顔を上げるとクラスの中でも特段素行の悪い、僕をいじるめる奴らの中心になっているクラスメイトだった。

「またか」と思うと同時に教室をさっと見回す。ノブくんはさっき係の仕事で先生に呼ばれていたから教室にはいない。

ホッと息を吐く。ノブくんはいつも僕がいじめられるところを見る度に、凄く苦しそうな顔をするから。


「何よそ見してんねん。聞いてんのかって!」


一人が日誌を振り上げた。咄嗟に両手で頭を庇うと、直ぐに腕に衝撃が走る。腕だったのでそこまで痛くはなかった。
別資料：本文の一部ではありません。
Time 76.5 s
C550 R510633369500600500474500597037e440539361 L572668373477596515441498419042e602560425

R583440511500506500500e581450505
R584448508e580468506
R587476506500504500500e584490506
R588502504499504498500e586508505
「ほんまお前キショいな! 前の学校で問題起こした"問題児"のクセに、よおそんな顔してこの教室おれんな?」

「……問題なんて起こしてない」

「うわっ、喋りよった! ビョウゲン菌が伝染る〜!」


ギャハハ、と嫌な笑い声が教室に響いた。

残っていた女子達はヒソヒソと言葉を交わすと、変に関わりたくないのか早々と教室を出て行く。
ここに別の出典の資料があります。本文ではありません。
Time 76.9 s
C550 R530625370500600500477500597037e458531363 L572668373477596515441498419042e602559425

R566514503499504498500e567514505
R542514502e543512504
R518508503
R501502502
「お前ほんまいい加減にしろや。俺らの教室におられるとメーワクやって、何度言うたら分かるん?」


ギュッと唇を噛み締めた。

どんなに悔しくてどんなに腹が立ってどんなに悲しくても、今言い返しちゃいけない事は分かっている。

今言い返せばもっと酷いことをされる。黙っていれば彼らはそのうち飽きて興味がなくなるんだから。